After your exploration, be prepared to report your findings to the other team(s) and take their questions.
Group 3 - Bookworm
Tips
- Any browser should work fine.
- Your exploration will begin here. If this doesn't render, open https://bookworm.htrc.illinois.edu/develop/, clear filtering, replace the two terms with "consumption" and "tuberculosis", and run the search.
- Discussion of the use of the tool is at https://wiki.htrc.illinois.edu/pages/viewpage.action?pageId=26705922 (See the bottom of the page under the heading "Using HT+BW)

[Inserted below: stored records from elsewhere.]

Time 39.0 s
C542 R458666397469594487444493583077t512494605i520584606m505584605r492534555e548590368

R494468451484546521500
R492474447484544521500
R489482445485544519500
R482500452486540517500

- (Extremely short) description of underlying data is here, and greater documentation here.
- Choose roles of recorder and presenter
As a group explore and discuss
- Spend some time exploring the notes about the underlying data. What kind of text data is this?
- Is the text clean? Indexed? Filtered? Structured? Anything else interesting you note about the data?
- Explore the functions of the tool. Attempt to make claims about the intellectual content of the text based on the tool and its visualizations. (Feel free to reach a little; definitely refine and make the input better.)
- Add other communicable diseases of interest.
- Try comparing Malaria as found in publications of the United States or the United Kingdom. Where does the data to facet in this way come from?
- Conjecture as to what Class, Subclass and Narrow class mean. Where would this faceting data come from?
- Click on a spot on one of the plotted curves (and wait, rendering can take a little time). What is this data in the drop down? Explore it - how might it be useful?
- Operate the date sliders. What happens to the representation of the data when you zero in on certain years? How does that affect the narrative you would tell about the trend of the frequency of a word?
What sorts of supplemental data would be helpful in making sense of these visualizations?
- Play around - try other searches and customizations, observe and evaluate their effects.
- Consider the value of the tool
- What can you manage to do? What is this tool good for?
- What sorts of things did you want to do, but could not?
- What can you infer from the interface about the text? What is still opaque?
After your exploration, be prepared to report your findings to the other team(s) and take their questions.
Bringing it back together
- What sort of conclusions/suspicions can we draw from canned tools in general?
- In what types or phases of projects would these tools be useful?
- In what types or phases of projects would we need more control over analysis?